Interesting talk, thanks for posting.
Is the audio extremely low in volume for anyone else, even when turning the Vimeo control all the way to the top?
I think you misunderstand the value of failure. Although seeing how someone reacts to failure is very telling about their character, this has nothing to do with being character-building and that is not where its value lies.
You can always improve on something you are doing “right”, but doing something “right” or “well” (I put these in quotes because they are not absolutes) does not tell you what aspect you can do better next time.
Failures, on the other hand, help pinpoint areas you can improve. This is why failure is important, because it can tell you the where/what. Failure also doesn’t have to be large scale or life-changing, simple and small failures can make a huge difference in a product, service, or career.
Great talk! I like that you really have a clear vision and that you can articulate that vision in a way that everyone can understand. I agree that we can learn from “old school” industries and by extension, our older workforce.
A really nice, fresh talk! A bit of nitpicking: Jason says that when you’ve got an interruption, it divides your 8-hour workday into 2 pieces. And after the second one, there are 4 pieces. Well, no. There are actually only 3 pieces after the second division, so it’s not that bad. Ok, it is bad enough :).
Great talk Jason. Today’s Thursday, so I won’t be talking to any of my colleagues :) Some really good thoughts in here.
“Yes, but does it scale?” is the “Yes, but does it run Linux?” in the clouds.

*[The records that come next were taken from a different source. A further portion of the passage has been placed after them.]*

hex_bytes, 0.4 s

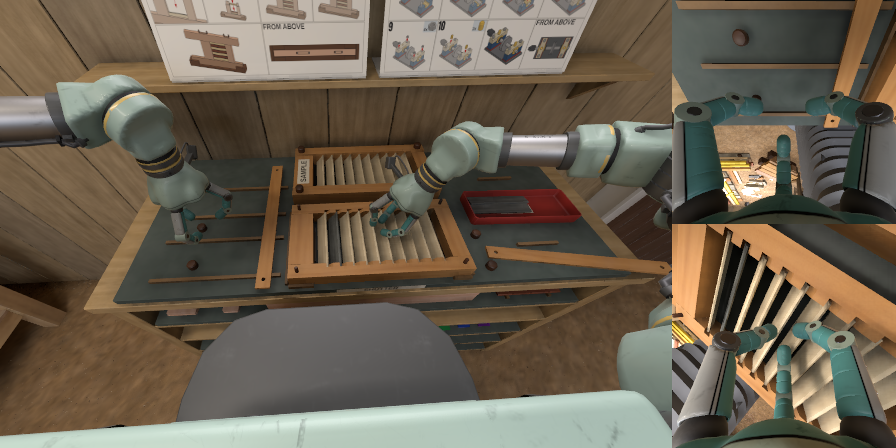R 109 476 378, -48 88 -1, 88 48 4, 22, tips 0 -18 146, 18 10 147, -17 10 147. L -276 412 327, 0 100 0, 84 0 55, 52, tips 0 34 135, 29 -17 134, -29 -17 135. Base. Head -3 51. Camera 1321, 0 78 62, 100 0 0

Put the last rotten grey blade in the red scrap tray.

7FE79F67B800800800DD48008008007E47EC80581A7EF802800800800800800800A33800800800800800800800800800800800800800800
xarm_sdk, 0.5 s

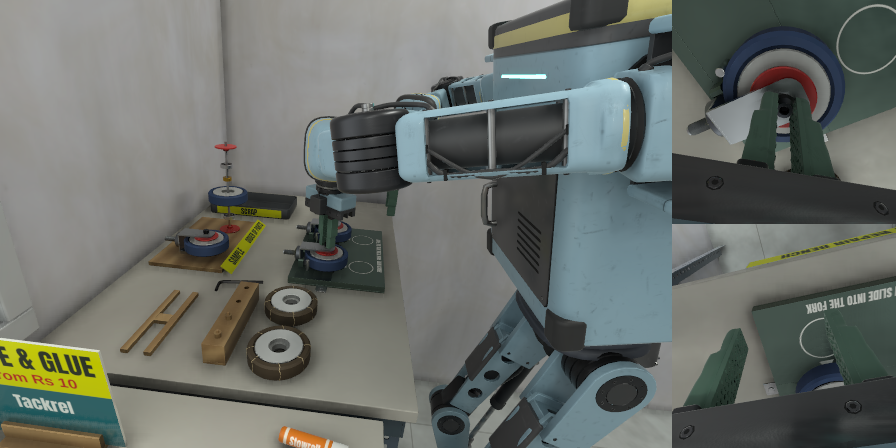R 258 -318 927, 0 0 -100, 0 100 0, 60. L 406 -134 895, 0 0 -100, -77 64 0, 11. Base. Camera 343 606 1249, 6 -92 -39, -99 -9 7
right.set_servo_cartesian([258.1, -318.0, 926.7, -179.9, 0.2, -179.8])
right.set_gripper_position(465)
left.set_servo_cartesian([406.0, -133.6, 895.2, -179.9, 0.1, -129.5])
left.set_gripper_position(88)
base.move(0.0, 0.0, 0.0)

“Tomorrow doesn’t happen unless you get today right.” Jason thanks so much for the talk! I’m a big planner type guy but can see your points…scratching my 3 year plan and focusing on what works today. Thanks again!

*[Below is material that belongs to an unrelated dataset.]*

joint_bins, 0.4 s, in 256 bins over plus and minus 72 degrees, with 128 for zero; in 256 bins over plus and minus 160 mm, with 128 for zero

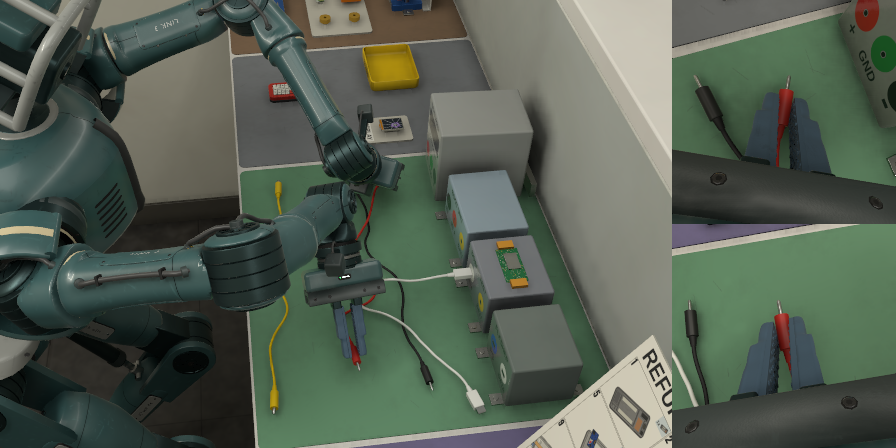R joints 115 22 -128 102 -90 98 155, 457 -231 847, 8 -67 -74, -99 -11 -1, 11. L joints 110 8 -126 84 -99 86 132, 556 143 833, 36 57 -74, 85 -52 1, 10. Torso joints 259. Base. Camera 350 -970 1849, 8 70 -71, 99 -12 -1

Great talk, but I know of at least one case where failing often, albeit at a small scale, is beneficial. I auto-crossed for several years (racing against the clock around cones). If you didn’t bump a cone now and then it was taken as a sign of being too safe, and therefore slow, in your driving. To get better, to find the critical edge of performance, you were going to bump a cone now and again. I think successful failure has a scale to it. Bumping the cones is good, crashing your car at every event is not. I’m sure someone might think of analogous business/work cases.
Bill, I’d consider cone bumping a success. You stayed on the track, learned something, and didn’t wreck your car. Crashing into a wall is another story. You don’t have to crash into a wall to learn something.
breezyskies makes a great point. Failing on a smaller level (rather than your whole business being a “failure”) should be a fairly regular occurrence? It might suggest that you’re pushing the boundaries and finding the limit of what’s possible/successful. Perhaps the key being recognising a failure as a failure and changing the game plan early on.
Failure could just be another word for something that doesn’t work – and plenty of things don’t work and you cant know that until you’ve tried it :) Great talk – I enjoyed it a lot.
I agree with your comments on failure. The choices available to us at any point in time are infinite. Failure is nothing more than the identification of a bad choice. It does not help us find what is right. Infinity – 1 is still infinity. Although i do think that fear of failure can be detrimental, as it usually indicates that we are not pushing ourselves beyond our comfort zones, which is where growth typically originates.
I am interested in your intent to continually grow revenue. I can understand the need to be profitable, even highly profitable, but at what point does continued revenue growth cease to be important? And how do you ensure this need for income growth does not compromise your vision of delivering simple and targeted products, and your desire to stay a small and agile company?
do you pick your Shirts depending on the location of the venue?
I find that very sensible of you. It shows the appreciation you have for your audience.